Author: William Miller
Publisher:
Published: 2017-05-12
Total Pages: 394
ISBN-13: 9781521277850
DOWNLOAD EBOOK →"As good as Mitch Rapp, Scot Harvath, and I would add Kyle Achilles..." -EnzenauerJake Noble is Back... And Deadlier Than EverWhen a friend and former teammate goes missing while on assignment, Jake Noble takes the first plane to Mexico.

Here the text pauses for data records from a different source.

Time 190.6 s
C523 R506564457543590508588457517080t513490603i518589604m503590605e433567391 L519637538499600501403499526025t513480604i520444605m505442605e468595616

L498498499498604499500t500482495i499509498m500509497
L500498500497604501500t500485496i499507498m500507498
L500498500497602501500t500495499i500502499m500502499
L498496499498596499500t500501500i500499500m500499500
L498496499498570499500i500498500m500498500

He finds himself pitted against a ruthless drug cartel, aided by a dangerous beauty with a haunted past, and hunted by members of the CIA. But someone in Washington D.C. is hell-bent on stopping Noble before he uncovers a deadly secret that will shake the very halls of power.**This is the second book in the Jake Noble Series**"Utterly gripping...""Ripped from the headlines...""Kept me turning pages well past midnight..."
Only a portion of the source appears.